24/05

2016

Random numbers are critical to many analyses, and consequently R has a wide variety of functions for sampling from different distributions.

A `sample`

function is important workhorse function for generating random values, and its behavior has a few quirks, so it’s worth getting to know it more thoroughly. If you just pass it a number, *n*, it will return a permutation of the natural numbers from *1* to *n*

sample(7) [1] 1 2 5 7 4 6 3

If you give it a second value, it will return that many random numbers between *1* and *n*

sample(7, 5) [1] 7 2 3 1 5

Notice that all those random numbers are different. By default, `sample`

samples without replacement. That is, each value can only appear once. To allow sampling with replacement, pass `replace = TRUE`

sample(7, 10, replace = TRUE) [1] 4 6 1 7 5 3 6 7 4 2

Also, you can select *n* items from a vector

#sample(vec, n) sample(world.series$year, 10) [1] 1906 1963 1966 1928 1905 1924 1961 1959 1927 1934

The following example generates a random sequence of 10 simulated flips of a coin

sample(c("H","T"), 10, replace=TRUE) [1] "H" "H" "H" "T" "T" "H" "T" "H" "H" "T"

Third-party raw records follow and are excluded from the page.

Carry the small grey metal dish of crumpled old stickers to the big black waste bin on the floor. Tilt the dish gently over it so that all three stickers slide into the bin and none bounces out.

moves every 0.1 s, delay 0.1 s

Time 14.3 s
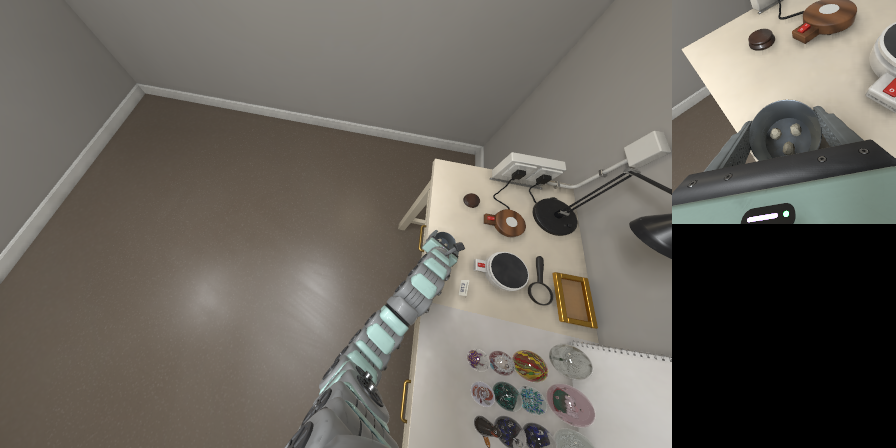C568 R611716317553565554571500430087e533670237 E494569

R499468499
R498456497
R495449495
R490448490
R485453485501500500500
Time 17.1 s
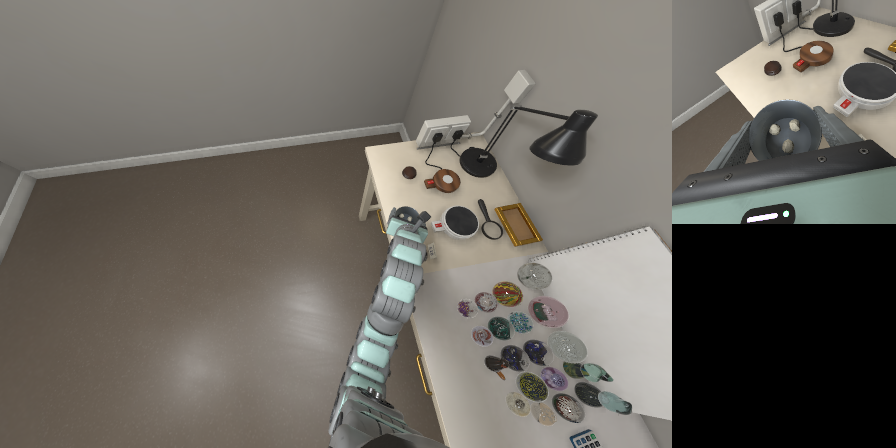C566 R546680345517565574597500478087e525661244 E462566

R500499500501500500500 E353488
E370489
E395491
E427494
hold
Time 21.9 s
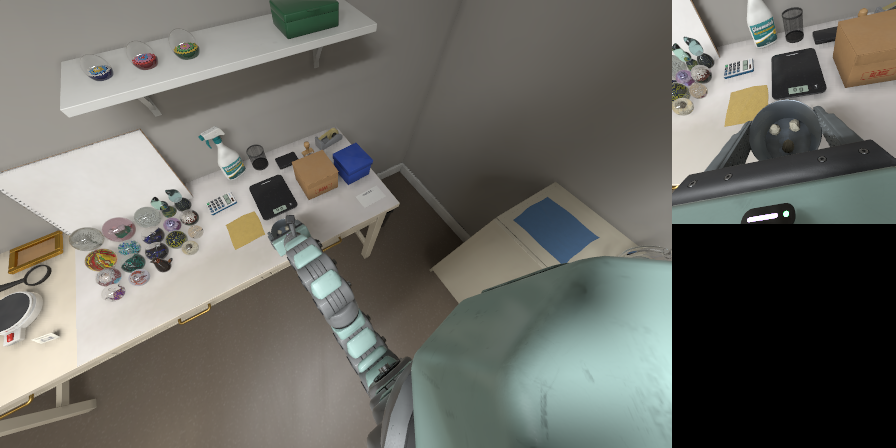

By default, sample will choose equally among the set elements and so the probability of selecting either *H* or *T* is 0.5. With a Bernoulli trial, the probability *p* of success is not necessarily 0.5. You can bias the sample by using the `prob`

argument of `sample`

. This argument is a vector of probabilities, one for each set element.

Suppose we want to generate 10 Bernoulli trials with a probability of success *p = 0.8*. We set the probability of *H* to be 0.2 and the probability of *T* to 0.8

sample(c("H","T"), 10, replace=TRUE, prob=c(0.2,0.8)) [1] "T" "T" "T" "T" "T" "H" "H" "T" "H" "T"